Awaiting his set, I chatted with others in the crowd. One person I met, Vivian Gomez, 37, a Mexican American resident of Orange County, told me Bad Bunny opened her eyes to Puerto Rico’s plight. “I didn’t know there were colonizers taking over and pushing out Puerto Ricans,” she said.
She sees parallels between the displacement shown in his “El Apagón: Aquí Vive Gente” documentary-music video and gentrification in Mexico, where she was born. She hopes Bad Bunny’s artistry inspires people to respect Latin America and its people. “We have a lot more to offer than just bocaditos and tacos and tequila,” she said.
Others around us weren’t as interested in politics. Behind me, Isaac Guerra, 20, a Mexican American in a Bad Bunny T-shirt, told me he’s all about the beat. “It makes you want to just start dancing, you know?” He also likes the singer’s fashion, which defies gender norms. “I wouldn’t normally dress like him, but I think it’s really dope.”
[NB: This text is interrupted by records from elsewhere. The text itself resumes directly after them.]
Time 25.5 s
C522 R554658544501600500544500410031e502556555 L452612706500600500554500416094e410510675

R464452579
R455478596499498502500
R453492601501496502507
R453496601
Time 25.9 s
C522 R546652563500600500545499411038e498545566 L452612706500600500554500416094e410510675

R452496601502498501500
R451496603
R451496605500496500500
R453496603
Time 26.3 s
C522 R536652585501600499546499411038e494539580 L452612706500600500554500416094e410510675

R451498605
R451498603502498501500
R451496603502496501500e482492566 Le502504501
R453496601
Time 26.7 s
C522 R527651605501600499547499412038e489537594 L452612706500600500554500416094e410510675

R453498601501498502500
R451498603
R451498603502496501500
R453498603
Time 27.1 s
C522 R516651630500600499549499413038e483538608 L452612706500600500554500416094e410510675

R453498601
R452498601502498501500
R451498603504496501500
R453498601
From boygenius’s joyful harmonies to Bad Bunny’s history lesson to Blackpink’s declaration of superstardom, it was a wild and rewarding Coachella.
Bad Bunny has become the world’s most-streamed artist, adored even by non-Spanish speakers because of his catchy rhythms, boundary-blurring authenticity and more. Another fan I talked to was Quincie Onyejekwe, 34, from Nigeria. “I have no idea what he’s saying, but I’m vibing,” she told me. “As he sings, you feel what he’s singing.” He gives her hope for other non-Anglo headliners from across the world. “He’s showing that you can sing in your own language and people can still vibe.”
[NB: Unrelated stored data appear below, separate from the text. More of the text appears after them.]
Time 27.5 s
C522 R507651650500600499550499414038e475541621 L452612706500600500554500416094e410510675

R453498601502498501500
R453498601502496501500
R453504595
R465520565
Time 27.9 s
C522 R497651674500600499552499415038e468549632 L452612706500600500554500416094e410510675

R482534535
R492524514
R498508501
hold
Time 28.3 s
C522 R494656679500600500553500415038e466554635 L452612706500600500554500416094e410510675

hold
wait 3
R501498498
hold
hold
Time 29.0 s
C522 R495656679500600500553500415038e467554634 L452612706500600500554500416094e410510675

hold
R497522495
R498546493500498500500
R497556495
Around 11:30 p.m., Benito’s voice washed over the crowd, which erupted in ecstasy. In a sultry tone, he gave an ode to Coachella as a place of first kisses, of first getaways, of finding ourselves and the answers to our questions. He reveled in the significance of the moment: the first time a Spanish-language artist has headlined here. “De tantas y tantos, nunca antes hubo uno como yo,” he said, to screams.
Suddenly he appeared, his luxurious, colorful puffer jacket exposing his tattooed chest. The entire crowd was up dancing, electrified and singing along to “Tití Me Preguntó.” Most people seemed to know every word. A lump formed in my throat as I recalled growing up at the height of English-only nativism and attending a grade school that forbade speaking Spanish, my native language.
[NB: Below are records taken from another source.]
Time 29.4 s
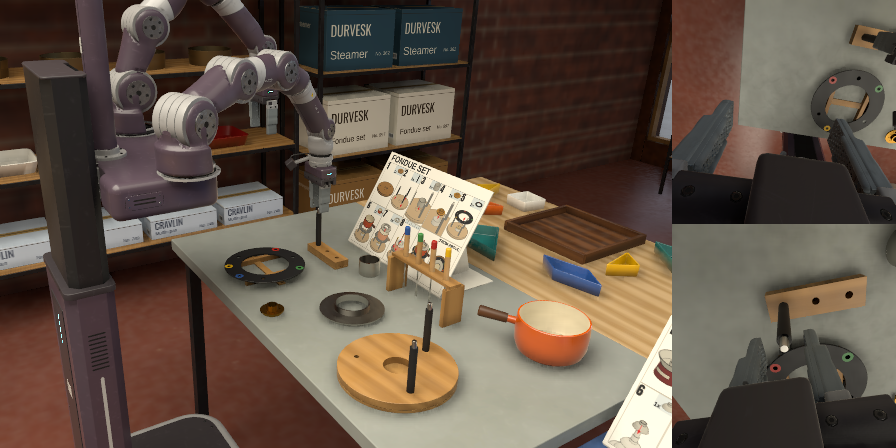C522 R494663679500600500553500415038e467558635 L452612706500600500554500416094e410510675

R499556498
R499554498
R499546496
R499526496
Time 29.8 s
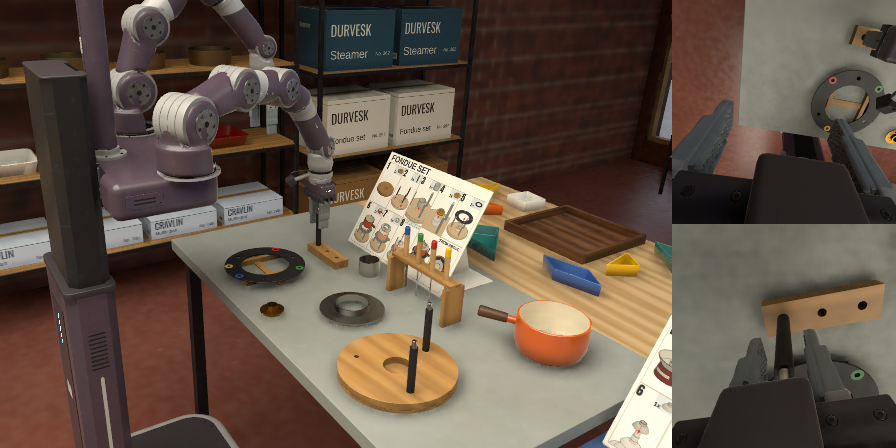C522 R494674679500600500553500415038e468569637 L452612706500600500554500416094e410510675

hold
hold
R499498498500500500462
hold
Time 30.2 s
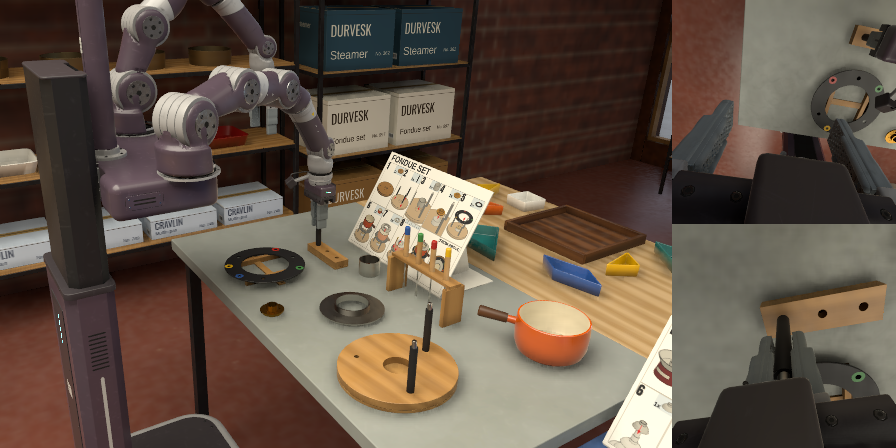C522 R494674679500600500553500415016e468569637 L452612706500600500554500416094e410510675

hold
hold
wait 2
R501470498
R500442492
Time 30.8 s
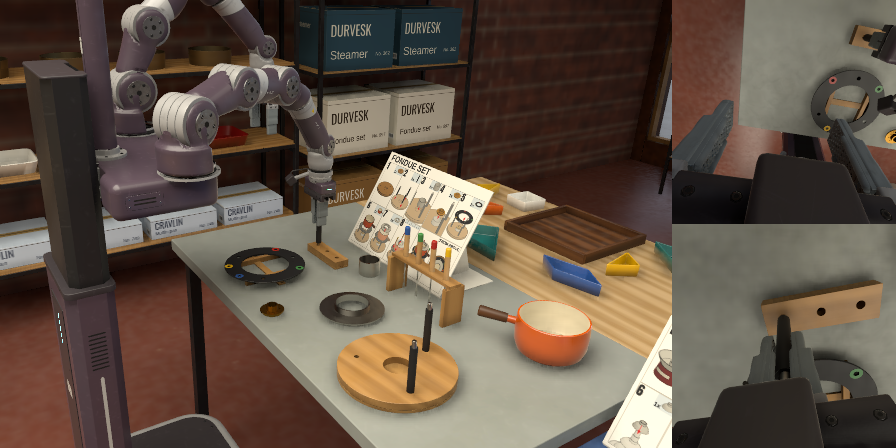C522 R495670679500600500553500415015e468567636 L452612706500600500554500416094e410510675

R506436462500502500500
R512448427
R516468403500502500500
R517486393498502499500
Briefly, he spoke English. “I want to know somethin’ before I keep going with me show — with my show.” He paused. “What do you prefer? Me talkin’ in English o hablando en español?” People shrieked: “Español!”
Later, Coachella’s huge screens showed the histories of salsa and reggaeton, born of Black people resisting oppression in the Caribbean. The team consulted with Petra R. Rivera-Rideau, author of “Remixing Reggaetón,” about reggaeton’s history. “I’ve been to a lot of reggaeton concerts in my life and I’ve never seen a video like that,” she told me.
Vanessa Díaz, who teaches a Bad Bunny course at Loyola Marymount University and created a “Bad Bunny Syllabus” with Rivera-Rideau, says the videos show he’s staying true to his roots. “He did that for Puerto Rico,” she said. “He cares about the fact that the performance was being streamed all over the island and every single person in Puerto Rico who saw that was proud and excited and felt represented.”
Eventually during the show, Bad Bunny got vulnerable, saying he was bewildered by stuff he read online. He reassured us that he knew exactly who he was and his purpose, which he swore he’d fulfill: “Sé cual es mi propósito en la tierra y se los juro que lo voy a cumplir.”
What does the Boricua luminary see as his purpose? He didn’t say. Instead, he introduced “El Apagón” as the song that fills him with more pride than anything else in the world. He performed it, and those of us who understood it as the beginning of his answer went wild.